Wien - Die SPÖ fordert in der Affäre rund um die Hypo Niederösterreich eine Stellungnahme von Justizministerin Claudia Bandion-Ortner. Die Staatsanwaltschaft hatte die Ermittlungen zuvor ohne einen Abschlussbericht abzuwarten abgebrochen. Bisher sei zwar wiederholt die Rede davon gewesen, dass die Staatsanwaltschaft zu wenig Ressourcen zur Aufklärung komplexer Wirtschafts-Affären habe. Nun sei man aber erstmals mit einem Fall konfrontiert, wo die Staatsanwaltschaft "ausdrückliches Desinteresse" an der Aufklärung zeige, kritisiert SP-Sprecher Hannes Jarolim: "Das Wort Skandal ist schon so abgedroschen."

"Umfassende Erklärung" gefordert

Das Landeskriminalamt Niederösterreich hat am Donnerstag öffentlich beklagt, dass die Staatsanwaltschaft bereits am 7. Juli den Stopp der Ermittlungen angeordnet hatte, ohne einen Abschlussbericht abzuwarten. Aus Sicht der Ermittler wurde die Causa rund um mutmaßliche Bilanzmanipulationen der Landesbank noch nicht zu Ende recherchiert. Die Weisung des Staatsanwalts sei erfolgt, "obwohl es in dieser Sache noch viel zu ermitteln gäbe - wir sind nämlich erst mittendrin in unserer Arbeit und noch weit entfernt von einem Abschluss", kritisierte der für Wirtschaftscausen zuständige Beamte.

Jarolim fordert von Justizministerin Claudia Bandion-Ortner (ÖVP) eine "umfassende Erklärung" zu dem Fall. Dass die Polizei selbst den Verdacht äußere, dass die Staatsanwaltschaft an der Aufklärung der Vorgänge kein Interesse habe, sei in der Justizgeschichte wohl nur selten vorgekommen.

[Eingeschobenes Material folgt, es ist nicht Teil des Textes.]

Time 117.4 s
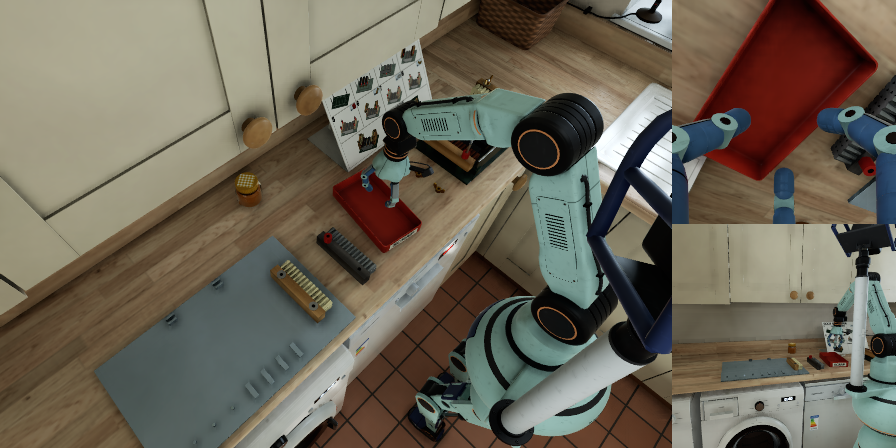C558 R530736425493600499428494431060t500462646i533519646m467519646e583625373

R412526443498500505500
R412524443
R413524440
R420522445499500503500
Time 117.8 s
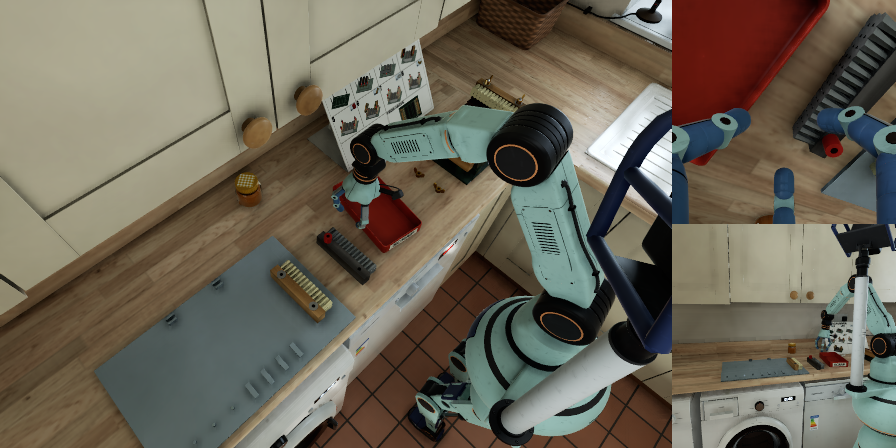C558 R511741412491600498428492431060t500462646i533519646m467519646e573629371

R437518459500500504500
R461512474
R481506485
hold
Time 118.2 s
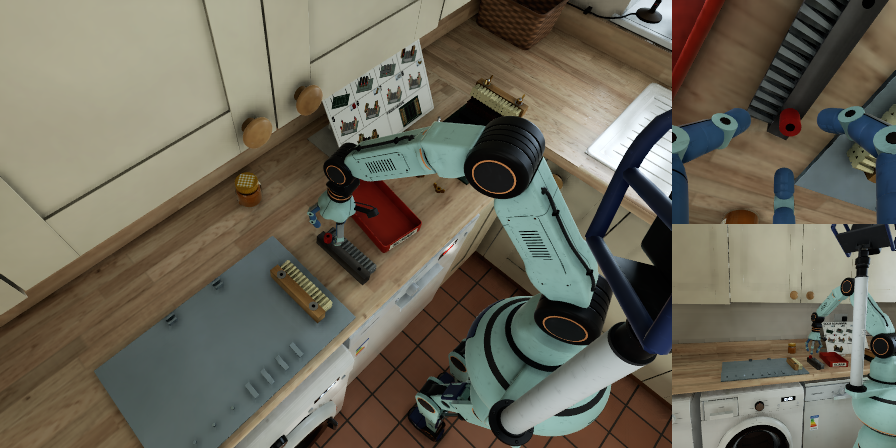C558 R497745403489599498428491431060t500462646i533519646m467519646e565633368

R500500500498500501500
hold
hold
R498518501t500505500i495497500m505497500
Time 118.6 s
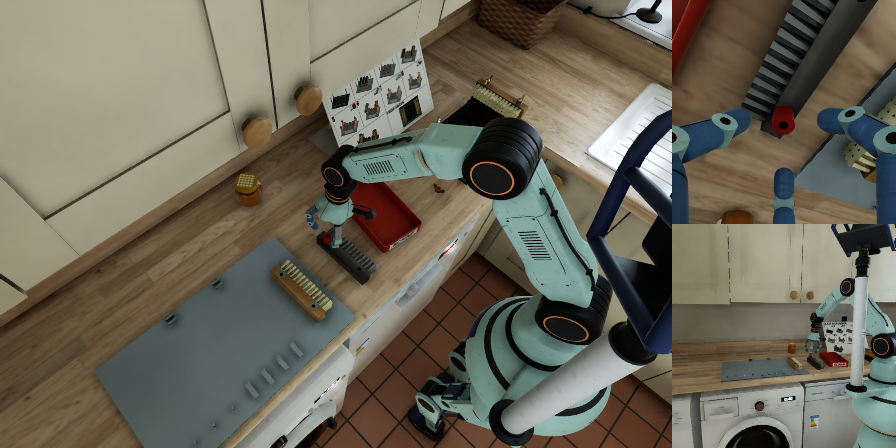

Jarolim hofft, dass die Justizministerin als vorgesetzte Behörde der Staatsanwaltschaft die Weiterführung der Ermittlungen anordnet. Mehr, als dass selbst die Polizei sage, "Freunde, wir haben noch nicht abgeschlossen", könne wohl nicht passieren, so Jarolim.

Grüne: "Schwarzer Freitag für Österreich"

Für die Finanzsprecherin der niederösterreichischen Grünen, Helga Krismer, ist der heutige Tag "ein schwarzer Freitag für ganz Österreich: Der frühere Hypo-Alpe-Adria-Chef Kulterer wird zwar dingfest gemacht, aber ein Verfahren gegen Grasser eingestellt und die Vorkommnisse in Niederösterreich bei der Hypo bleiben weiter eine einzige Blackbox." Krismer verlangt in der Causa Hypo Niederösterreich von der Finanzmarktaufsicht (FMA), dass die "eigenartigen" Finanzierungs- und Bilanzierungsmethoden der Hypo und alle Zahlungsströme rund um die Veranlagung der niederösterreichischen Wohnbaugelder "ganz klar auf den Tisch gelegt werden".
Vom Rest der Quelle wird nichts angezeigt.